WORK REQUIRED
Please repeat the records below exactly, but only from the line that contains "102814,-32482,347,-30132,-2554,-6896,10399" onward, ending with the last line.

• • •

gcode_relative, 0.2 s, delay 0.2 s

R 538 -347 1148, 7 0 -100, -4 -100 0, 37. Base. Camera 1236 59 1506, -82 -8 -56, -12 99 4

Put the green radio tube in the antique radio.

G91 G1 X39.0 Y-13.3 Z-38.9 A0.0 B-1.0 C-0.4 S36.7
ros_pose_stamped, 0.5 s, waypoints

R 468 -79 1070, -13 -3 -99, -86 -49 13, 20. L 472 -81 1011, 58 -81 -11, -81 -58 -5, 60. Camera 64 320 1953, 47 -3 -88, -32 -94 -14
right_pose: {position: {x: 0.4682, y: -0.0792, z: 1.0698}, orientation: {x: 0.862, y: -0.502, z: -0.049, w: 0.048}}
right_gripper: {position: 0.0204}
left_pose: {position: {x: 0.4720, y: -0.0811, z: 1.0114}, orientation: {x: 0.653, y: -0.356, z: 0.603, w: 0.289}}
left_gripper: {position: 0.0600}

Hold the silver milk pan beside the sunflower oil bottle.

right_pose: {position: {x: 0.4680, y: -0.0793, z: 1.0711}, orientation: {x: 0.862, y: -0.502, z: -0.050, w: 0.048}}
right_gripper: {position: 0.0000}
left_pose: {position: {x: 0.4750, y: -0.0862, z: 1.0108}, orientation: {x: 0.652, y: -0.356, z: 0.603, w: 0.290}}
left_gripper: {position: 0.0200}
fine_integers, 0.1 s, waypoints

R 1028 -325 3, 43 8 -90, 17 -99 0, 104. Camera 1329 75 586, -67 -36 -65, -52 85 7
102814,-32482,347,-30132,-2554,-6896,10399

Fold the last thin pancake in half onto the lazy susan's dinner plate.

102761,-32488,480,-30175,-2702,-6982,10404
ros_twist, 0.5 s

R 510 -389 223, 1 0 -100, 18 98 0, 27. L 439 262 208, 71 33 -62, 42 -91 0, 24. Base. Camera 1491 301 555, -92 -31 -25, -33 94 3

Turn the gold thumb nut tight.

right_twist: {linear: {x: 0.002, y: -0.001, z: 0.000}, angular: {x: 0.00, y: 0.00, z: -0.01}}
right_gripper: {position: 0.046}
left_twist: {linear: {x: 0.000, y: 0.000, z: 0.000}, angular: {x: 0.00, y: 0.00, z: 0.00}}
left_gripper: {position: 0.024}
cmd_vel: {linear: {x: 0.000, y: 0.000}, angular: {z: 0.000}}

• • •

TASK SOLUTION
102814,-32482,347,-30132,-2554,-6896,10399

Fold the last thin pancake in half onto the lazy susan's dinner plate.

102761,-32488,480,-30175,-2702,-6982,10404
ros_twist, 0.5 s

R 510 -389 223, 1 0 -100, 18 98 0, 27. L 439 262 208, 71 33 -62, 42 -91 0, 24. Base. Camera 1491 301 555, -92 -31 -25, -33 94 3

Turn the gold thumb nut tight.

right_twist: {linear: {x: 0.002, y: -0.001, z: 0.000}, angular: {x: 0.00, y: 0.00, z: -0.01}}
right_gripper: {position: 0.046}
left_twist: {linear: {x: 0.000, y: 0.000, z: 0.000}, angular: {x: 0.00, y: 0.00, z: 0.00}}
left_gripper: {position: 0.024}
cmd_vel: {linear: {x: 0.000, y: 0.000}, angular: {z: 0.000}}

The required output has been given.